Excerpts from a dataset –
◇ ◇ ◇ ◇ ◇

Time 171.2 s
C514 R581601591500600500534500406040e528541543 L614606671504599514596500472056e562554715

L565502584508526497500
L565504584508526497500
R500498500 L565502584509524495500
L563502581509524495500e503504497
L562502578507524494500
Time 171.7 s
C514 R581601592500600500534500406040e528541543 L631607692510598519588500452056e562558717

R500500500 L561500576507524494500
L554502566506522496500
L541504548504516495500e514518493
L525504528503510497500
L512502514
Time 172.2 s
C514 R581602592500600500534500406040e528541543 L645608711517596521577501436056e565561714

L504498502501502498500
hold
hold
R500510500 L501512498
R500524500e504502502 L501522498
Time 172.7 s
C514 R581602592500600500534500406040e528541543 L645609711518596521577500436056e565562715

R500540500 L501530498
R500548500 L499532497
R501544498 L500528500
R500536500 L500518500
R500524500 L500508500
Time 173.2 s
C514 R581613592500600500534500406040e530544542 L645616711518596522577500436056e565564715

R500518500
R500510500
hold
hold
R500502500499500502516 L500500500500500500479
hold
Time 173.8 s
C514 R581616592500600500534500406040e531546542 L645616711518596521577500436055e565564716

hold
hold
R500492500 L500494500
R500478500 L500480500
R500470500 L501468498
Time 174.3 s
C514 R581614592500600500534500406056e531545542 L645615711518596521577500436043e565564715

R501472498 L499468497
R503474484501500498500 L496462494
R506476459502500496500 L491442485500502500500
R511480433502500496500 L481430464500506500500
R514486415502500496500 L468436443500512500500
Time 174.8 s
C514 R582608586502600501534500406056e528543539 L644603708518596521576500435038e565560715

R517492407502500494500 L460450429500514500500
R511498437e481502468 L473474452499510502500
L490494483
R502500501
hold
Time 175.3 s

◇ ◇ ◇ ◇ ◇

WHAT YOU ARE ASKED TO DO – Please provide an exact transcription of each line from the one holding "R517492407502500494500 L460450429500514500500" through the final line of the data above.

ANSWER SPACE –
R517492407502500494500 L460450429500514500500
R511498437e481502468 L473474452499510502500
L490494483
R502500501
hold
Time 175.3 s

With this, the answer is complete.